虽然虞音不想教旁人占去她的思鸿分毫,可如今天下的局势与山庄的景况,她也是亲眼所见,有许多事避无可避,有许多事连思鸿也不得不做。
这些,她是知道的。
可也正因如此,她心中总有个结,越是解决不了的事情,她越是想不通。她为人便是如此,极是要强,总想去改一改那命数。
为此,她才心不甘情不愿,来拿思鸿出气,拿那些嬷嬷和庄众出气。
骗了那些人不说,也顺带折磨思鸿一番。
如此一来,她心中才好受些。自己做了些甚么,一觉睡醒后,也已忘却大半。
谁教思鸿就是这般宠着她呢。
她松开思鸿,朝他嘻嘻一笑,“随你去罢,今日我在这里练剑,你可以晚些回来。”
思鸿得获自由,说不出的舒坦,忙道,“阿音,我给你梳洗完再出去。”
“不必了,我自己来便是。”说罢,虞音的笑意也收敛些许。
思鸿仍站立不动,没有要走的意思。二人相视片刻后,思鸿主动上前将她抱起,虞音面上反倒没了表情,双臂自然垂着,任他将自己揽在怀中。
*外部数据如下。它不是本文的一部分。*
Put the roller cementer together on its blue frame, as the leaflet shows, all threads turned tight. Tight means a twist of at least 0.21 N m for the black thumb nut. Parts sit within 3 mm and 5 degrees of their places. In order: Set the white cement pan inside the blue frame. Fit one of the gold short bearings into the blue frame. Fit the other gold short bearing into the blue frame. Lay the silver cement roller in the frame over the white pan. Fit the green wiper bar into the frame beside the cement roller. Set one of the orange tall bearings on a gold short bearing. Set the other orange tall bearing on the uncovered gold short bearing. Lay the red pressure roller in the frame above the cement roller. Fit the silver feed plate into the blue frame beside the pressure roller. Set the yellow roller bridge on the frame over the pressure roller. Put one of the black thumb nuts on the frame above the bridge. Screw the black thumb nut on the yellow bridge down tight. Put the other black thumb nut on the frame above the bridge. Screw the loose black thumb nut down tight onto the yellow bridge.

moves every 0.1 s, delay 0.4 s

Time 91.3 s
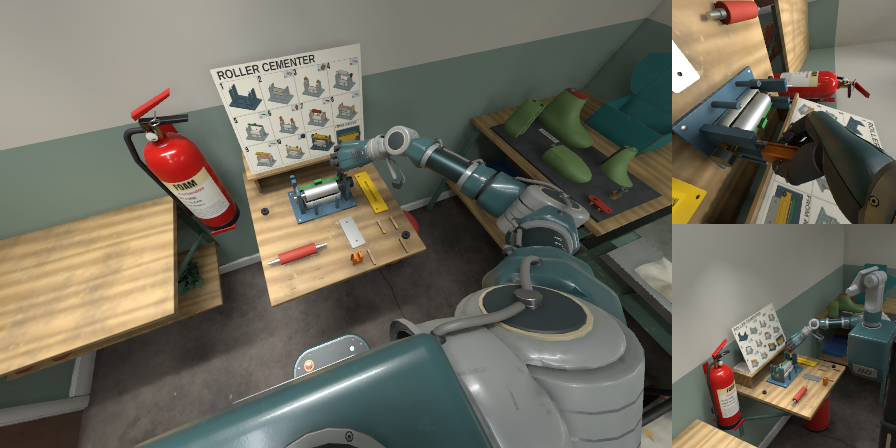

“我今天哪也不去了。”思鸿在她耳旁说道,“以后也哪都不去了,我只想和阿音在一起。”
思鸿能完完全全地理解虞音所做的一切,这些自然都是为了独占他。包括虞音由爱转恨之间的细微变化,还有平日里对自己的百般刁难,思鸿通通都懂,
他是心甘情愿被虞音占有。
“你做不到。”虞音微微仰着面,低声说道,“如今的形势,你也扔不下这里。”
“我不管,我也受够了,我只想同阿音回听风崖去,从此不问世事。”
虞音轻笑一声,自他怀中起身,帮他理了理衣衫,“快去罢,你走了半年,理应同众人一叙。”
思鸿仍是不肯,虞音又道,“我说你生病,也好教你今日不饮酒,你若不去,我不是白说谎了?”
说着牵起思鸿的手,寻了些清水,抱臂看着他洗漱。
待整理妥当,思鸿这才乖乖听话,出门去了。
一路上美滋滋的,心下暗想,原来阿音说我生病,是为了能让我有借口推脱。晚上定要早些回来,同她一起吃晚饭。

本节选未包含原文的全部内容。